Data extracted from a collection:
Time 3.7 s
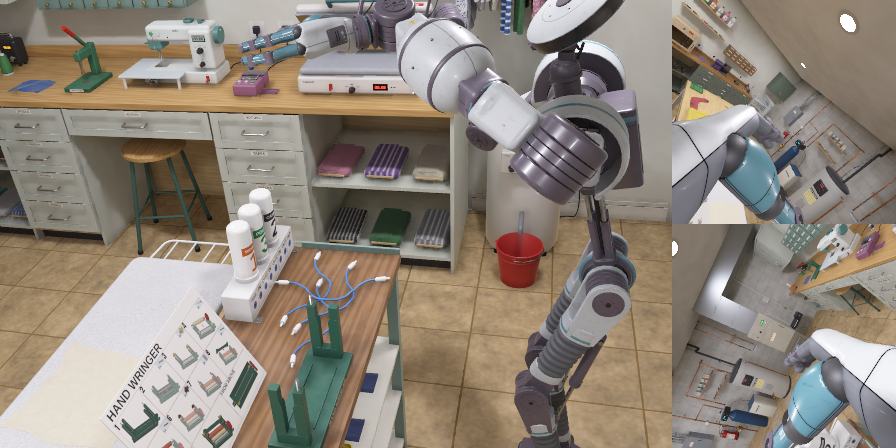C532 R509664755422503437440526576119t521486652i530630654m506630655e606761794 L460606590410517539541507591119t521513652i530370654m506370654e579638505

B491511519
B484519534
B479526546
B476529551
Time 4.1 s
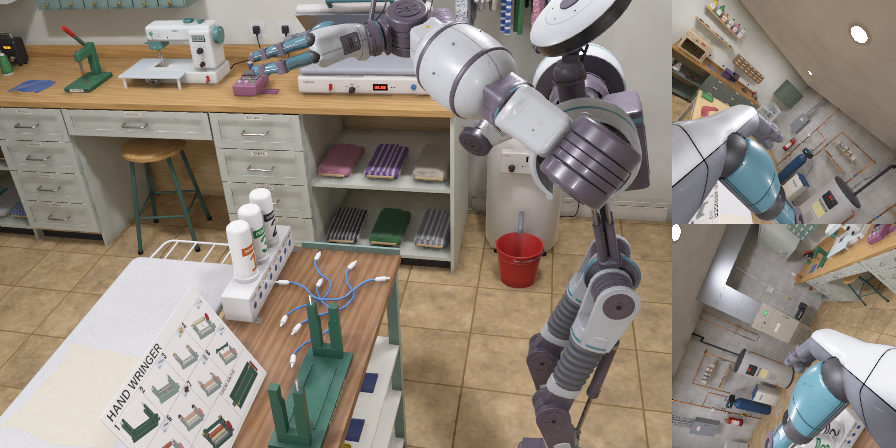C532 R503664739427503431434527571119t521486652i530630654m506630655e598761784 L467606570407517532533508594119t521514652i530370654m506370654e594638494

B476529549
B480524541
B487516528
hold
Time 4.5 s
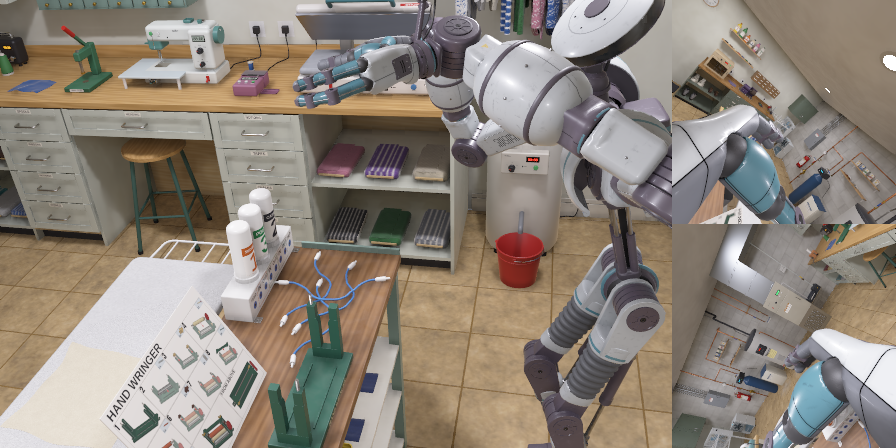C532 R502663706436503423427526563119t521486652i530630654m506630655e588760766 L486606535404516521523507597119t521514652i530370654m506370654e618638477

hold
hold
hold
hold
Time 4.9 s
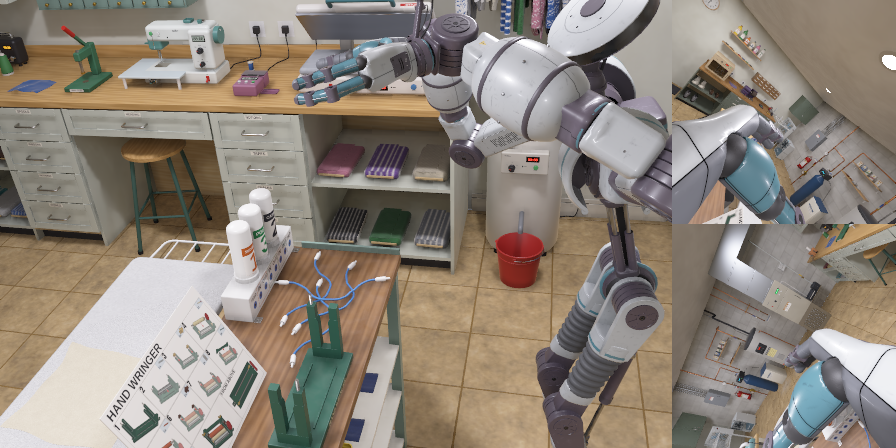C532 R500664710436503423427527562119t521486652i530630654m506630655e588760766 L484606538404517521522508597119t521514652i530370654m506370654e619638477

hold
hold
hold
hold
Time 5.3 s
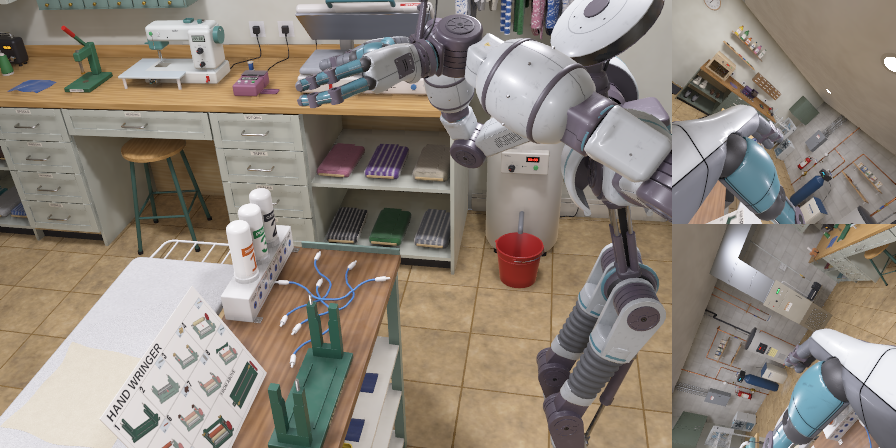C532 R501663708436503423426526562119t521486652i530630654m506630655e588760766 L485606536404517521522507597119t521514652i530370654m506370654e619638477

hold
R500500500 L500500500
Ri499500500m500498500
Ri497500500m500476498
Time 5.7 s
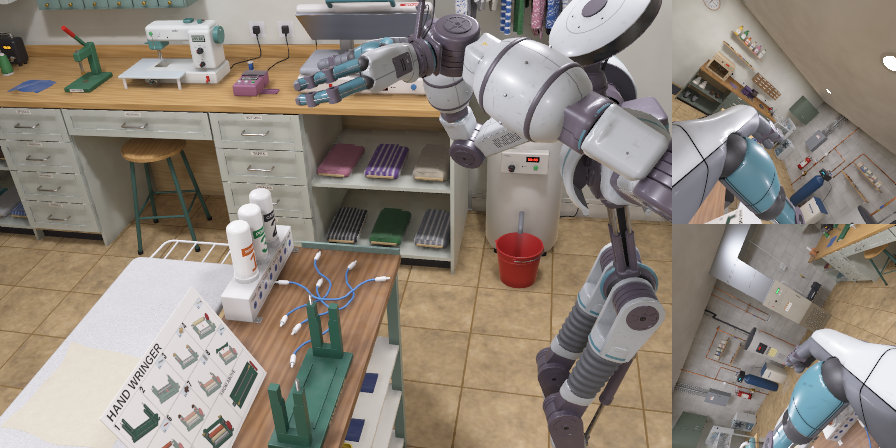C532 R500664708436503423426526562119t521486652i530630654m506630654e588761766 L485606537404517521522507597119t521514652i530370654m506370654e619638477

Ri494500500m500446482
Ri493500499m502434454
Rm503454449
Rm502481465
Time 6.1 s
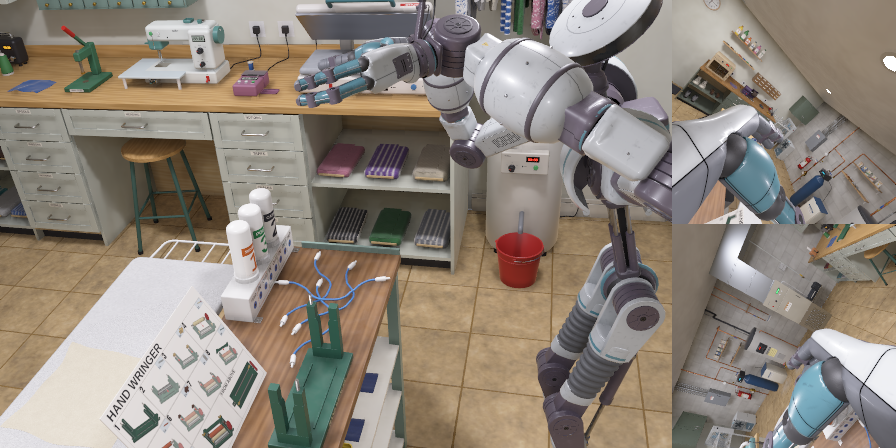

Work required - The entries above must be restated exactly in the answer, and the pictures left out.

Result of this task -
Time 3.7 s
C532 R509664755422503437440526576119t521486652i530630654m506630655e606761794 L460606590410517539541507591119t521513652i530370654m506370654e579638505

B491511519
B484519534
B479526546
B476529551
Time 4.1 s
C532 R503664739427503431434527571119t521486652i530630654m506630655e598761784 L467606570407517532533508594119t521514652i530370654m506370654e594638494

B476529549
B480524541
B487516528
hold
Time 4.5 s
C532 R502663706436503423427526563119t521486652i530630654m506630655e588760766 L486606535404516521523507597119t521514652i530370654m506370654e618638477

hold
hold
hold
hold
Time 4.9 s
C532 R500664710436503423427527562119t521486652i530630654m506630655e588760766 L484606538404517521522508597119t521514652i530370654m506370654e619638477

hold
hold
hold
hold
Time 5.3 s
C532 R501663708436503423426526562119t521486652i530630654m506630655e588760766 L485606536404517521522507597119t521514652i530370654m506370654e619638477

hold
R500500500 L500500500
Ri499500500m500498500
Ri497500500m500476498
Time 5.7 s
C532 R500664708436503423426526562119t521486652i530630654m506630654e588761766 L485606537404517521522507597119t521514652i530370654m506370654e619638477

Ri494500500m500446482
Ri493500499m502434454
Rm503454449
Rm502481465
Time 6.1 s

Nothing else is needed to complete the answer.